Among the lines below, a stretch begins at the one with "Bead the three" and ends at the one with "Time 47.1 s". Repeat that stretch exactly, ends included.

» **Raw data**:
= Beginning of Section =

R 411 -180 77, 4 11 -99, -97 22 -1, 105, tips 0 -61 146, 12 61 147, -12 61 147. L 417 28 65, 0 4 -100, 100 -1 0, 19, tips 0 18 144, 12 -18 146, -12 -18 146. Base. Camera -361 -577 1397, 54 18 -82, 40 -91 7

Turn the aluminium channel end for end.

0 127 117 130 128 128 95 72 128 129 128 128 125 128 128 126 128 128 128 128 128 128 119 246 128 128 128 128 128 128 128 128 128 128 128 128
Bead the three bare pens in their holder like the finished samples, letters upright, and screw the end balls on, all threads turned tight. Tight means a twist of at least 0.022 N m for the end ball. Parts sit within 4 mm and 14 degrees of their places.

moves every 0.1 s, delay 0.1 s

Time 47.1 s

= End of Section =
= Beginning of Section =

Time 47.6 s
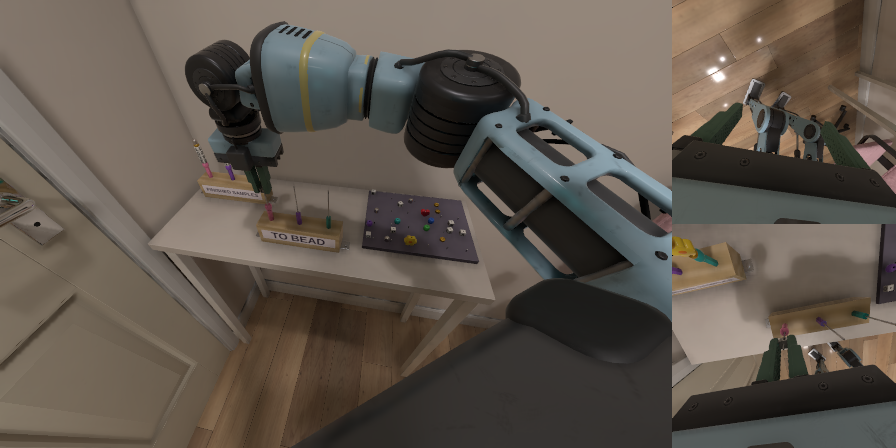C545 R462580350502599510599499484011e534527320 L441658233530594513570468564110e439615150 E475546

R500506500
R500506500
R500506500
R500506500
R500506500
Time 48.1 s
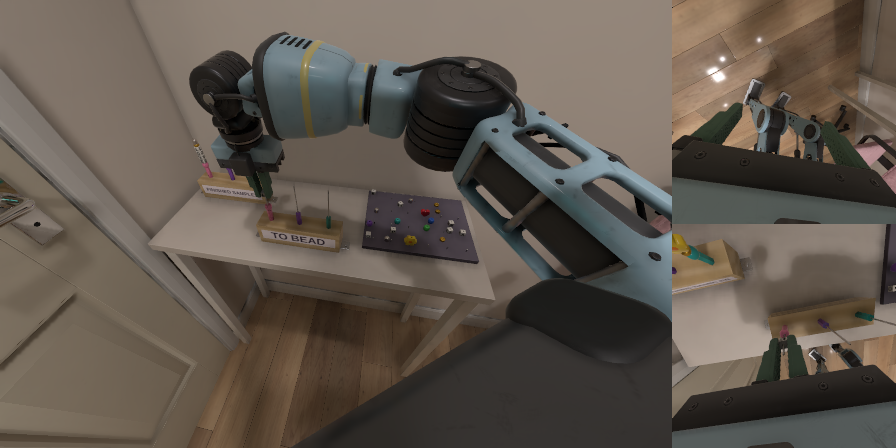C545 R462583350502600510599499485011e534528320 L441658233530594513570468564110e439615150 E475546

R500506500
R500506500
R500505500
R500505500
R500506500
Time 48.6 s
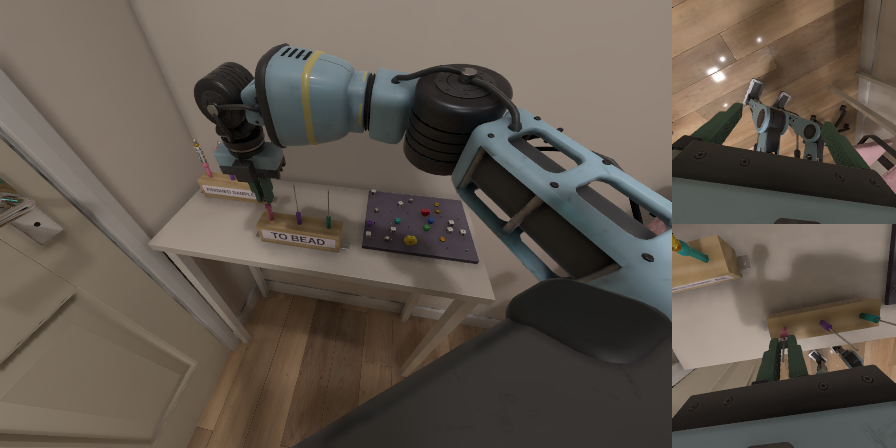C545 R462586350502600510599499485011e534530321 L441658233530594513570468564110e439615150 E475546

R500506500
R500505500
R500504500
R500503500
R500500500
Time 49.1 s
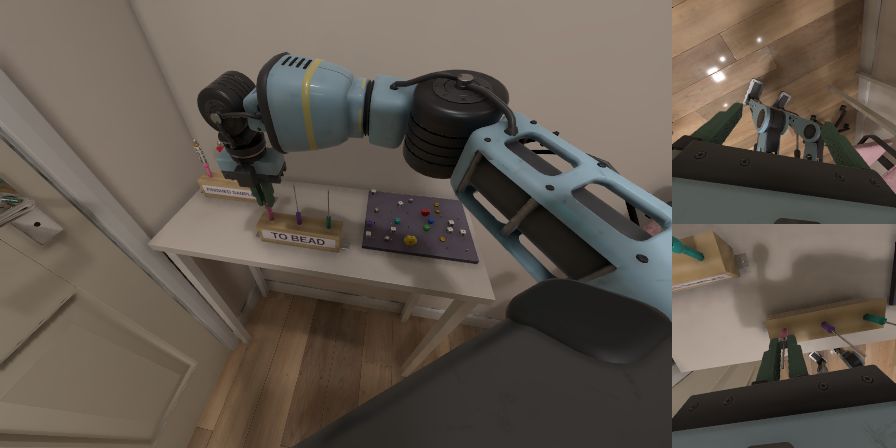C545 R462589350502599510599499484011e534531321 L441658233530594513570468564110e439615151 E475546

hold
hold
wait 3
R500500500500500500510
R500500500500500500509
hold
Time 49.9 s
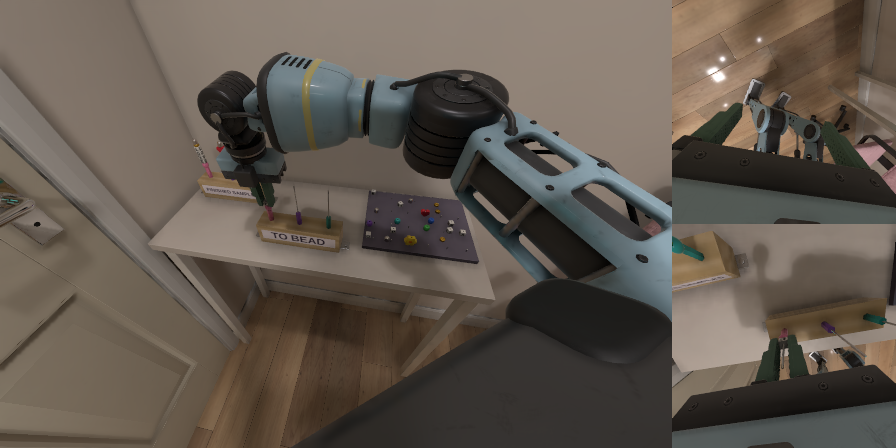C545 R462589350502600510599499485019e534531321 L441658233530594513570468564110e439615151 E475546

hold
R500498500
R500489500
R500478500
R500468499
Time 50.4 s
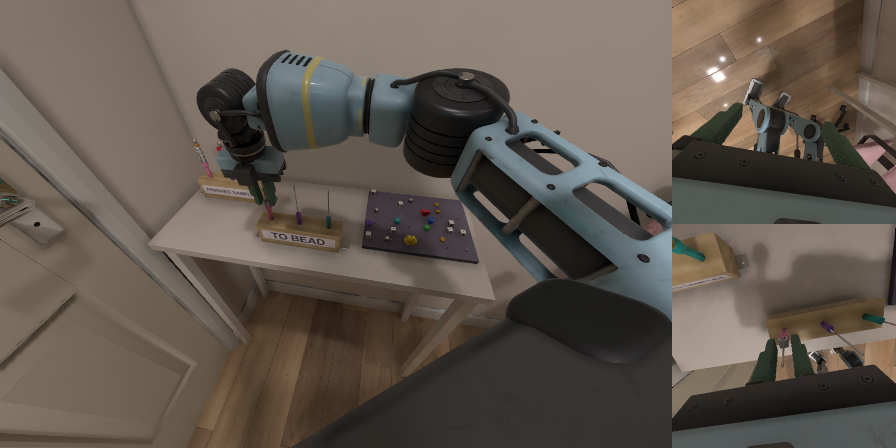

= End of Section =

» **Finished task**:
Bead the three bare pens in their holder like the finished samples, letters upright, and screw the end balls on, all threads turned tight. Tight means a twist of at least 0.022 N m for the end ball. Parts sit within 4 mm and 14 degrees of their places.

moves every 0.1 s, delay 0.1 s

Time 47.1 s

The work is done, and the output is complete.